2 Разработка формализованной модели 28

2.1 Разработка математической модели 28

2.2 Разработка архитектуры программного средства 31

— модуль ввода 31

— модуль обработки данных 32

— модуль вывода 32

2.3 Разработка алгоритма реализации программного средства 33

3 Проведение экспериментального исследования 35

— Разработка программного средства 35

— Реализация программного средства 35

— Обработка результатов 42

Заключение 43

Список использованных источников 45

Введение:

Реалии современного мира и стремительно растущий уровень информатизации всех сфер человеческой деятельности, при котором информация всё чаще становится самым главным товаром на экономической и политической арене мирового сообщества, предъявляют высокие требования по обеспечению информационной безопасности и защиты информации ко всем субъектам, участвующим в информационных процессах. Несерьезное, либо некомпетентное отношение к вопросам информационной безопасности и обеспечению защиты информационных потоков, обеспечивающих деятельность организации любого типа и уровня, стремительно повышает ее финансовые, репутационные и правовые риски и может привести не только к серьезным проблемам в устойчивости предприятия на поле экономической деятельности, но и повлечь полное его уничтожение, как юридической единицы в условиях конкурентной борьбы за сферы влияния на мировом рынке.

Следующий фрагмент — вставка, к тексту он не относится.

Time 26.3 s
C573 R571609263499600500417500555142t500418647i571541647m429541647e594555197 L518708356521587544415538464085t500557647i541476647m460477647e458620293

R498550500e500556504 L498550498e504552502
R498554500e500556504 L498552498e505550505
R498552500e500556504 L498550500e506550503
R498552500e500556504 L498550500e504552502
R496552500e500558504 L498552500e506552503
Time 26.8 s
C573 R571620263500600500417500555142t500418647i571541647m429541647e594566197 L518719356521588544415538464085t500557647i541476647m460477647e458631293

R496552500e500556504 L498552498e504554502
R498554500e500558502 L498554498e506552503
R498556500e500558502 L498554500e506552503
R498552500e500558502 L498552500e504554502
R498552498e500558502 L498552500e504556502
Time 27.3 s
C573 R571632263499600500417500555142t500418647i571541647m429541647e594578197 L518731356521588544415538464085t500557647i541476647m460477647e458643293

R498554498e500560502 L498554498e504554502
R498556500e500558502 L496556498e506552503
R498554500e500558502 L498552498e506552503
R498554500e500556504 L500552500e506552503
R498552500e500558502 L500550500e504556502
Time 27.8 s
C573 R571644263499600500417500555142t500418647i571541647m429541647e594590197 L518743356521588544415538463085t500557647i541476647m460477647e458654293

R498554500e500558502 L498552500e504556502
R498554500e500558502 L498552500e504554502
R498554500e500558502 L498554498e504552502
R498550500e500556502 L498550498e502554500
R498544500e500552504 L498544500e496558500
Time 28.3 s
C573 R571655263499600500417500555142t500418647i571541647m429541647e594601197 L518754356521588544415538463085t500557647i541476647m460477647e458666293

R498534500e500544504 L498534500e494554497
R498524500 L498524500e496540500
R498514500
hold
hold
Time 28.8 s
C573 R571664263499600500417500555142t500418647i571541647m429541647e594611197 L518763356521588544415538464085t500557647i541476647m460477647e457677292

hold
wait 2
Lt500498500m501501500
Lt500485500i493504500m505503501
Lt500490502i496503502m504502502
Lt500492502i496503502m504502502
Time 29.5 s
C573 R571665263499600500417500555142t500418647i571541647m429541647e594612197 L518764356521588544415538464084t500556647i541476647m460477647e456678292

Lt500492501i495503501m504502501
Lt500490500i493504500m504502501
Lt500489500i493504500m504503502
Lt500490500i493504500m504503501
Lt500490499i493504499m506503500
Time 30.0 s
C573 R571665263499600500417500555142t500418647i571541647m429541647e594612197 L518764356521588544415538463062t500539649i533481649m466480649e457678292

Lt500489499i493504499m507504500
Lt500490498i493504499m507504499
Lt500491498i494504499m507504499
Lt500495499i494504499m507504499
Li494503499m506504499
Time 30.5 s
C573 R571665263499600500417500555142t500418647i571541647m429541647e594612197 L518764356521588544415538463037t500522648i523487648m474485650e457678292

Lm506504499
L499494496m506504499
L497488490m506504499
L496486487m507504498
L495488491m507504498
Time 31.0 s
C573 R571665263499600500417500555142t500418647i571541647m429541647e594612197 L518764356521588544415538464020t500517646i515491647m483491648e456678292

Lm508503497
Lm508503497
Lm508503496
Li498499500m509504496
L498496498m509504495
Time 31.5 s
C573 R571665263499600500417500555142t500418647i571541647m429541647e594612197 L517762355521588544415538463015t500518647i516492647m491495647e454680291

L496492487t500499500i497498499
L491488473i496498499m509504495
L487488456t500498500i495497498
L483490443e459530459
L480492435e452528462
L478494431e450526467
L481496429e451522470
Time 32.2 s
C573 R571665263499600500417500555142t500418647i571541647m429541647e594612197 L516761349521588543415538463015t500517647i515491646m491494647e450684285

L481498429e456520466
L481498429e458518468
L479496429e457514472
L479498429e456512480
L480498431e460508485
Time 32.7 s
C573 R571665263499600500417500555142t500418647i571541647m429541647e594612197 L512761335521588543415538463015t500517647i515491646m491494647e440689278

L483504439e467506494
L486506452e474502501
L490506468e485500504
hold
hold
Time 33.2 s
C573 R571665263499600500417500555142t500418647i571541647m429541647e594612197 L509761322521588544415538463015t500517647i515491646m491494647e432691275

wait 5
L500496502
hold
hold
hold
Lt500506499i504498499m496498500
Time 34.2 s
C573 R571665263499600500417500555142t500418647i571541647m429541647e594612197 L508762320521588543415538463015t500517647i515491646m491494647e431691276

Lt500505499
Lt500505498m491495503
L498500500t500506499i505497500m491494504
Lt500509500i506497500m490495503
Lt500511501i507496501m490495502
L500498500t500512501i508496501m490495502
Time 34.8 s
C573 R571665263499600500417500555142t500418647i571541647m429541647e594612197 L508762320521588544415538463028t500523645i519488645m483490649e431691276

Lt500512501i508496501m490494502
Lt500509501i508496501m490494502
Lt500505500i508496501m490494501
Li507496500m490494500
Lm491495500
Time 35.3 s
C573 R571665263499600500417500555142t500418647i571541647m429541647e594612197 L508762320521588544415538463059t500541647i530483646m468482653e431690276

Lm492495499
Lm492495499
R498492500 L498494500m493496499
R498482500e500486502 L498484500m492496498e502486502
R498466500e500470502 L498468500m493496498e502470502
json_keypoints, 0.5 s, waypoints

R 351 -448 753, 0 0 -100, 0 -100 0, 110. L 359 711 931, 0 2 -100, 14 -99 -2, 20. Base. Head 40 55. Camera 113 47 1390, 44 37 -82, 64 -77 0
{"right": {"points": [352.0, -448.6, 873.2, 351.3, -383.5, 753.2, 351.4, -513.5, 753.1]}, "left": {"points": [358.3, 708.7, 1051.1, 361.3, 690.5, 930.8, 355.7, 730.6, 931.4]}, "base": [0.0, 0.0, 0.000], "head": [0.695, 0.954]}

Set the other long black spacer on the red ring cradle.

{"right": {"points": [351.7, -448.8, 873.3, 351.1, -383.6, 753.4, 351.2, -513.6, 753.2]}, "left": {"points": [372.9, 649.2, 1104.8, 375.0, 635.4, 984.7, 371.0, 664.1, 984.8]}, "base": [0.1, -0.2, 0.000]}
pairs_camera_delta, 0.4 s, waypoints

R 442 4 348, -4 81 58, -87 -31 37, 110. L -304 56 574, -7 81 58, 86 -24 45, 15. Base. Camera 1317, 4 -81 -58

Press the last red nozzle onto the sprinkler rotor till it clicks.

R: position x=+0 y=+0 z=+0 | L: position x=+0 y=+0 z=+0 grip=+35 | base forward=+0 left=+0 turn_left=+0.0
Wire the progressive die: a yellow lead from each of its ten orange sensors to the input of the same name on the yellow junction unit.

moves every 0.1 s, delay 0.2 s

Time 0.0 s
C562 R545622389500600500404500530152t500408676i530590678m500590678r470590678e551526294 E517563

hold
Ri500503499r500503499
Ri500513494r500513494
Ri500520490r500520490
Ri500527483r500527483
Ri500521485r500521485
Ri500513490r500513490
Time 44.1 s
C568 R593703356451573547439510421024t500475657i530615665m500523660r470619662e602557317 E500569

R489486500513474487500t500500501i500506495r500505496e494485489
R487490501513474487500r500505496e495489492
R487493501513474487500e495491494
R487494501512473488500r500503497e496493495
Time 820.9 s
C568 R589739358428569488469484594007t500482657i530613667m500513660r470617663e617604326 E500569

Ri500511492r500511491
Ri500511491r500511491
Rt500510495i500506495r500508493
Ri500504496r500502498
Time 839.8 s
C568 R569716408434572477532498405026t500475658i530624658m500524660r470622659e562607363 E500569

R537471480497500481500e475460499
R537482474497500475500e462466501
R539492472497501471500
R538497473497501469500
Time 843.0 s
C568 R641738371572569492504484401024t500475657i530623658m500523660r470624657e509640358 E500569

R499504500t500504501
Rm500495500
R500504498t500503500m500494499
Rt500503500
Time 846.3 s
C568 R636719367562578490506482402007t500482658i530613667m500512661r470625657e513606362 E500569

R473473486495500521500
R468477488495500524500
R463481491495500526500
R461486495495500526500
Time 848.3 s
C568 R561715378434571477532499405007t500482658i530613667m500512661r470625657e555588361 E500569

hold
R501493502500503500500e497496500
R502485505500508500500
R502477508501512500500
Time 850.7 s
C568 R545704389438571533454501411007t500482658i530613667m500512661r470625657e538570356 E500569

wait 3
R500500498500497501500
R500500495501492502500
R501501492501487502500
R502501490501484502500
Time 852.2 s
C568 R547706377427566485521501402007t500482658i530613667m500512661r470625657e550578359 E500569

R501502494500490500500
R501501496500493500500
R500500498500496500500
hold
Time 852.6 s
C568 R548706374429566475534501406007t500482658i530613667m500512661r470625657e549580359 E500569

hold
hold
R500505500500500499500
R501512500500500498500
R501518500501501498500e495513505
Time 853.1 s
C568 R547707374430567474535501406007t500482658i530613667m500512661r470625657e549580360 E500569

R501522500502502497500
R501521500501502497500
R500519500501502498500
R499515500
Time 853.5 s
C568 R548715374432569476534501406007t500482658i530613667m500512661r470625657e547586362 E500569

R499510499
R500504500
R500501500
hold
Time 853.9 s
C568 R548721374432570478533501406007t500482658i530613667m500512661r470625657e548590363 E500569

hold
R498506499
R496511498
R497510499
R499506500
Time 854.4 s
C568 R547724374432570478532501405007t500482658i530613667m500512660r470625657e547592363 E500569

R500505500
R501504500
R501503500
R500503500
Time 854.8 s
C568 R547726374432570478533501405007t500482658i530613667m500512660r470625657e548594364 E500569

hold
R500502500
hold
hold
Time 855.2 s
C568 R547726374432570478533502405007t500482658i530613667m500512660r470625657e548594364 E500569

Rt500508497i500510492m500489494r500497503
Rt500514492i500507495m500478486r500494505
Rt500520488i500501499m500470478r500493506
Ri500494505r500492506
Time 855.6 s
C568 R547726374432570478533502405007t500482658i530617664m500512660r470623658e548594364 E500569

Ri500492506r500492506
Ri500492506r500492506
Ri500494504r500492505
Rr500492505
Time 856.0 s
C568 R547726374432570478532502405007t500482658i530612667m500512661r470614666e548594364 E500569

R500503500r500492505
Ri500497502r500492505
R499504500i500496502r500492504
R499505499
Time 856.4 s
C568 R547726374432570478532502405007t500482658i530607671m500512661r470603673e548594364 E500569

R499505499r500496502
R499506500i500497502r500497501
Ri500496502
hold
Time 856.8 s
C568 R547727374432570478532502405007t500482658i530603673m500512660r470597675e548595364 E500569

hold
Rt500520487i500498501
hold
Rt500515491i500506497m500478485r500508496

Вопросы информационной безопасности требуют от руководителей предприятий серьезного подхода, поэтому многие компании стараются решать задачи защиты информации глобально – путем создания системы информационной безопасности, отвечающей современным стандартам и требованиям целости, доступности и конфиденциальности. Если для новых предприятий подобные системы можно выстраивать «с нуля», то давно работающим на рынке компаниям, необходимо постоянно осуществлять модернизацию имеющейся системы, используя новейшие технологии и методы защиты информации, в связи с постоянно растущей угрозой несанкционированного доступа к информации и перспективе приостановки операционной деятельности, с сопутствующими убытками многократно превышающими стоимость обслуживания самой системы защиты информации, кроме того не стоит исключать и репутационные потери в следствие обнародования случаев и последствий успешных атак на организацию. Исходя из вышеизложенного, можно сделать вывод об актуальности проектирования и модернизации эффективных систем защиты информации.

Объектом исследования в данном курсовом проекте являются системы информационной безопасности.

Предметом исследования являются модели обеспечения информационной безопасности при работе с информацией ограниченного доступа.

Целью исследования разработка модели обеспечения информационной безопасности при работе с информацией ограниченного доступа.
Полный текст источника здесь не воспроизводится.